18. Quella fredda Alaska
Il mattino seguente non mi svegliai accaldata perché avevo il braccio di un uomo che mi bloccava i movimenti e magari che mi faceva sentire il suo alzabandiera mattutino contro la coscia; non avevo nessun classico mal di testa da dopo sbornia e non pensai nemmeno per un istante che quello che avevo vissuto la sera prima fosse stato un brutto incubo.
Quando aprii gli occhi trovai semplicemente il letto vuoto e freddo; accanto a me, nel posto che la notte aveva occupato il corpo di Andrea, trovai soltanto il mio cellulare e la consapevolezza del mio dolore che non mi aveva abbandonata, ma era soltanto seduto accanto a me ad aspettare che la mia incoscienza togliesse le sue grinfie difensive e mi lasciasse cadere di nuovo nella consapevolezza del dolore per quello che era accaduto.
Mi sedetti sul letto a fatica tenendomi strette le coperte al petto e afferrai il telefono che evidentemente Andrea aveva messo lì prima di andarsene; trovai un unico messaggio proprio da lui.
Sono rimasto finché ho potuto, perdonami; i miei amici mi stavano aspettando di sotto per andarsene e mi hanno portato a casa con la loro macchina.
So che oggi devi partire, quindi ti auguro buon viaggio e spero che questo allontanamento temporaneo ti possa aiutare.
E ricorda che, quando tornerai, potrei suggerirti altri modi per poter dimenticare le pene d'amore, e questi modi sono tutti decisamente divertenti ( e per alcuni di questi non dovresti nemmeno spendere un centesimo).
Promesso ;-)
A presto.
Andrea.
Presi un respiro profondo e osservai l'ora sul display del telefono: erano le dieci. Gli zii sarebbero dovuti venirci a prendere alle undici per portarci in aeroporto, dove l'aereo sarebbe partito nel pomeriggio.
Che schifo.
Piuttosto che dovermi muovere da quel letto mi sarei voluta impiccare. Osservai la porta della mia camera chiusa e pensai seriamente alla possibilità di murarmi all'interno e non partire. Ma in fondo ero ancora bloccata nell'inutilità dell'essere minorenne e, se non fossi partita quel giorno con Alex, gli zii sarebbero venuti a stare in casa con me, e La Coppia avrebbe anche potuto riprendere l'aereo solamente per venirmi a costringere a seguirli.
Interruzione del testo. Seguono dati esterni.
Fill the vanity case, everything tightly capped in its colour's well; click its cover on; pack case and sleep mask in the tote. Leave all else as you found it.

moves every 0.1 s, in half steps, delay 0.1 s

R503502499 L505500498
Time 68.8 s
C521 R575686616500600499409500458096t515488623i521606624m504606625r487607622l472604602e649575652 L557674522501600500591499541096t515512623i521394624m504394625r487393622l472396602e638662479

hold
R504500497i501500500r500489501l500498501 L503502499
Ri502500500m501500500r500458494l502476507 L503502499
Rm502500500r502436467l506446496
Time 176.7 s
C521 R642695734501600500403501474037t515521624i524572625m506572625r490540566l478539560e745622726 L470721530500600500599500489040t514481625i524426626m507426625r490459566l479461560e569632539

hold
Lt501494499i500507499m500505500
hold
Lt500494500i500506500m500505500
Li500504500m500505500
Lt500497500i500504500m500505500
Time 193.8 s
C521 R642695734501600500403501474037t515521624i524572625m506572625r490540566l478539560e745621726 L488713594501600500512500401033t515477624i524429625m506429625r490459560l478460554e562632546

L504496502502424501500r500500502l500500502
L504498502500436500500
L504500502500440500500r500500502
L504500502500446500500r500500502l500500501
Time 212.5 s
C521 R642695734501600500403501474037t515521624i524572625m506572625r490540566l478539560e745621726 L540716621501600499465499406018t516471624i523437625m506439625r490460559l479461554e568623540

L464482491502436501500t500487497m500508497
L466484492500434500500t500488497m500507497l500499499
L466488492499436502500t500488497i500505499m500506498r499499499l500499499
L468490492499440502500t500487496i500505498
Mi alzai faticosamente in piedi, stanca, distrutta e infreddolita visto che ancora indossavo il vestito della sera prima, e trascinai i piedi fino alla sedia della scrivania, dove capeggiava un cumulo non indifferente di vestiti sporchi o stropicciati: sinceramente, non ricordavo nemmeno la fodera della sedia di che colore fosse, visto che per anni quelle povere quattro gambe erano diventate il mio armadio personale. Sfilai un paio di jeans a caso e una felpa larga e nera che si adattava alla perfezione con il mio umore a terra e provai a guardarmi allo specchio, spaventandomi per il mio aspetto: i miei capelli corti erano spettinati e le poche aggiunte di prodotti che avevo messo la sera prima avevano contribuito a conciarmi come una brutta e pallida copia di Vegeta; avevo le occhiaie e le borse sotto agli occhi per il pianto, la pelle del viso secca per via della lacrime e la mia espressione distrutta non aiutava l'insieme di certo.
Mentre provavo a fingere che quell'immagine rimandata dal riflesso non fossi io, il mio sguardo purtroppo cadde direttamente sulle fotografie incastrate nella cornice dello specchio: tutte di me e Alex insieme negli anni passati: durante le nostre vacanze in montagna, i Natali passati insieme a giocare con gli stessi giochi, i giorni di Carnevale, quando io mi ostinavo a vestirmi esattamente come lui: da Cowboy, da Power Rangers, da personaggi di Dragon Ball, mentre tutte le altre bambine si sdoppiavano nell'anonimato delle principesse Disney.
Soltanto una prima lacrima sfuggì al mio controllo consapevole ma, prontamente, riuscii a trattenere tutte le altre seguenti arginando il mio dolore con tutta la rabbia di cui disponevo. Se la sera prima ero soltanto distrutta e scioccata da quello che era successo, la mattina seguente ero solamente furiosa e così carica di energie che avrei potuto far esplodere la casa intera con un singolo urlo ben assestato.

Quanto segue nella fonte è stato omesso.